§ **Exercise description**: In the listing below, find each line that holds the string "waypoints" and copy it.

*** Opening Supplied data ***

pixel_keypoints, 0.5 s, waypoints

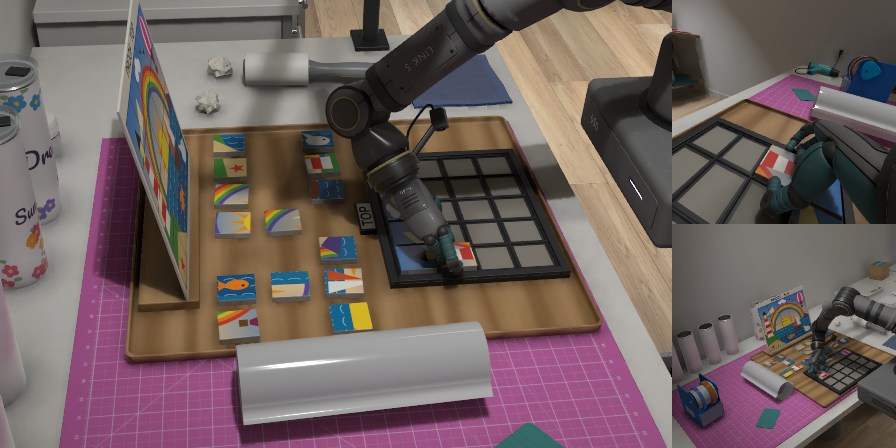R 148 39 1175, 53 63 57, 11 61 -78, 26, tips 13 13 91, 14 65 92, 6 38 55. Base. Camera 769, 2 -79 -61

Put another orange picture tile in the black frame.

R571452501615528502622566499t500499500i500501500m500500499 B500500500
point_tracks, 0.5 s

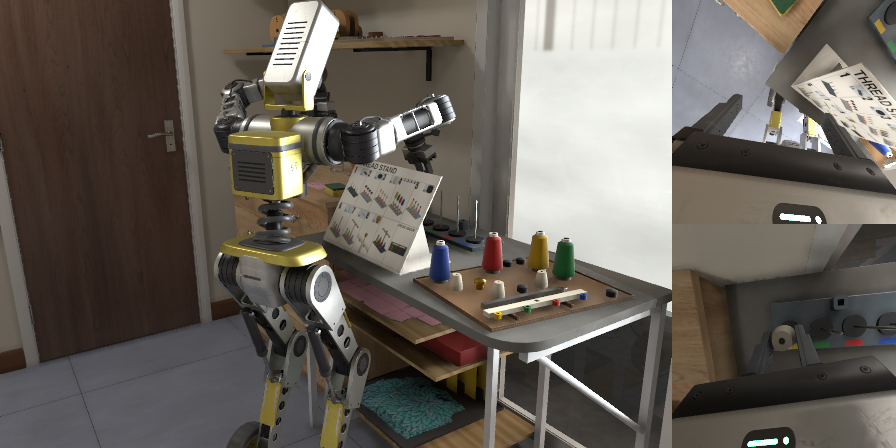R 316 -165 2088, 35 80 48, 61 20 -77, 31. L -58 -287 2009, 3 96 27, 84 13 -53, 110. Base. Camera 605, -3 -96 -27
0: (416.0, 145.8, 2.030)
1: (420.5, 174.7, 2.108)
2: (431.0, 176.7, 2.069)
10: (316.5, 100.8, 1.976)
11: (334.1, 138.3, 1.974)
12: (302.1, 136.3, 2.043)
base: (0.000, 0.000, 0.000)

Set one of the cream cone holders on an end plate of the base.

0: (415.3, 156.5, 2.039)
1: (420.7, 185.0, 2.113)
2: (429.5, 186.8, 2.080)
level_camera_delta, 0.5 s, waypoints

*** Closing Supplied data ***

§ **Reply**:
pixel_keypoints, 0.5 s, waypoints
level_camera_delta, 0.5 s, waypoints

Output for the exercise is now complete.